A trend that is being associated with online services or applications is to provide “social sign-on” for new and existing users of these services. This is based around the concept of single sign-on where you use one set of credentials verified by one service to authenticate with one or more other services. This time, the credential pool that is used for authenticating users is your membership with a social network like Facebook or Twitter. The expression is sometimes extended to cover other authentication-data pools like Microsoft’s authentication services associated with Outlook.com/Hotmail, Windows 8 or XBox; or Google’s authentication services used for GMail and YouTube.
In a social sign-on arrangement, your credentials are held and tested at the social-network’s servers and both the online service and the social network create a unique “token” or “key” to link and authenticate your presence on these services. The common methods that these services use are based around the OAuth or OpenID protocols used for single sign-on across multiple services.
As well, your social attributes (name, birthdate, etc) that you have stored on the social network’s servers would be copied in to your account on the online service when this account is being provisioned. You will know about this when your social network pops up a screen asking you whether to allow the online service to gain access to your details held at the social network.
There are some key advantages with using a social sign-on setup.
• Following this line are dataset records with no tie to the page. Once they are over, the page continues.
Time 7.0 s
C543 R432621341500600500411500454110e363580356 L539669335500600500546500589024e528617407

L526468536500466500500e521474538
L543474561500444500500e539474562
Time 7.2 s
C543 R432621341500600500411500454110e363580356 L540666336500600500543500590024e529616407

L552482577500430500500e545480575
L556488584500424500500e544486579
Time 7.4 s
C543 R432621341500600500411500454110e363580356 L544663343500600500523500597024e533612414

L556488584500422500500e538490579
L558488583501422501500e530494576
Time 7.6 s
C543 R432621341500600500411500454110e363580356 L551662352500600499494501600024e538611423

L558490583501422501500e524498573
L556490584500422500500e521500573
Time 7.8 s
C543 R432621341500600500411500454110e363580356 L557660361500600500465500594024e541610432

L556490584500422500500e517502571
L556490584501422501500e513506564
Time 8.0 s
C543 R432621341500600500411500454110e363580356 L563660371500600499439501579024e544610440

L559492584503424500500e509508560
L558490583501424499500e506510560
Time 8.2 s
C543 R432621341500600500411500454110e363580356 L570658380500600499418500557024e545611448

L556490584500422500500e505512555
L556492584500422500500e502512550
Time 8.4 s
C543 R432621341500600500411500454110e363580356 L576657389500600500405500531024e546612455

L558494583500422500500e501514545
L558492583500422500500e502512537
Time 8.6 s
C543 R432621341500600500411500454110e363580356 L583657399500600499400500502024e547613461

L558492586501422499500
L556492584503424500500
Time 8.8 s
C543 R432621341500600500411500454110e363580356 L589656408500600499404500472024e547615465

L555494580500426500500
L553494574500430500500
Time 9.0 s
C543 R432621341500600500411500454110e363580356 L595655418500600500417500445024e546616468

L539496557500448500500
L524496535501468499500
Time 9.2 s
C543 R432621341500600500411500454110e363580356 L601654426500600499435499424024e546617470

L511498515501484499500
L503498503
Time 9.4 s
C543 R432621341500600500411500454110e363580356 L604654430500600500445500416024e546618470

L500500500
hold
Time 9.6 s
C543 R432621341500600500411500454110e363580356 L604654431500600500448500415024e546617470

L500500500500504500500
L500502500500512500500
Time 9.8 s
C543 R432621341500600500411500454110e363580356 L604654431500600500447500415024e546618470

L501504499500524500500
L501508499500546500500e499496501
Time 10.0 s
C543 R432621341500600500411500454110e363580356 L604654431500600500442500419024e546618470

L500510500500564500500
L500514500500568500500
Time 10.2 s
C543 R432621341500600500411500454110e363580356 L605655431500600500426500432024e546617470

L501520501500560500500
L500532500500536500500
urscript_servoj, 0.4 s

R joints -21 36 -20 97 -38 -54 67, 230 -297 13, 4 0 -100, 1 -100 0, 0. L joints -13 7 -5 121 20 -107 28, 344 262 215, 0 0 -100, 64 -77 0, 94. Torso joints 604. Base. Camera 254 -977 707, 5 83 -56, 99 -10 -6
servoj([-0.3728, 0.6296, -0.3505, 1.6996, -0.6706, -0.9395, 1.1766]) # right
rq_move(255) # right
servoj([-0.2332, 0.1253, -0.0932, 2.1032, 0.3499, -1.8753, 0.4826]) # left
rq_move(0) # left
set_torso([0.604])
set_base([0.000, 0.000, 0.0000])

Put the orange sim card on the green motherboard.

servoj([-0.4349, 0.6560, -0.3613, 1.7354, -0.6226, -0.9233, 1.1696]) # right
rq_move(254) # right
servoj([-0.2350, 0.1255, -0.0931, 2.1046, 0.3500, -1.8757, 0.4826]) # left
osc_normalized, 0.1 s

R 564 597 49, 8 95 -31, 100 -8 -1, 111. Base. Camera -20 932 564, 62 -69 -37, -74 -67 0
One is to benefit from a simplified provisioning process for your online service. This is without the need to key in the same data across multiple services. It also includes use of a pre-authenticated email address which is considered of high value with forums, commenting facilities and the like because most social networks especially Facebook, Google and Microsoft implement strong measures to combat fraudulent identities.
We also benefit because there are fewer sets of credentials to remember. As well, if a social network implements improved user-security measures like multifactor authentication or “trusted-device” operation, this flows on to the online service we use.
Some of the online services also can provide a personalised experience such as granting you birthday wishes on your birthday, including making those “special birthdays” such as the “big zeros” or the 21sts highly special.
The disadvantages that can occur include weak links in the authentication protocols and a total dependence on access to and the security of a particular social-network account.
This also encompasses situations where a workplace or school may implement measures to shut out access to social networks in the name of productivity or an oppressive regime may shut out access to the popular social networks to curtail free speech. This can limit access to the online service because of its dependence on the social network.
How can it be operated properly
To assure users of their privacy, a social sign-on setup needs to identify any attributes that it is obtaining from a social network and give the user consent to obtain the attributes. As well, the login procedure should allow for one to create a login that is independent of a social network whether in conjunction with a social-network presence or not.
Similarly, the concept of social sign-on could be exploited by social networks and other authentication services to support simple-but-secure login for living-room applications. This is, from my experience, something that needs to be worked on because such devices require a lot of “pick-and-choose” data entry using a remote control’s D-pad to enter user credentials for online services. As well, many different users are likely to use the same living-room device.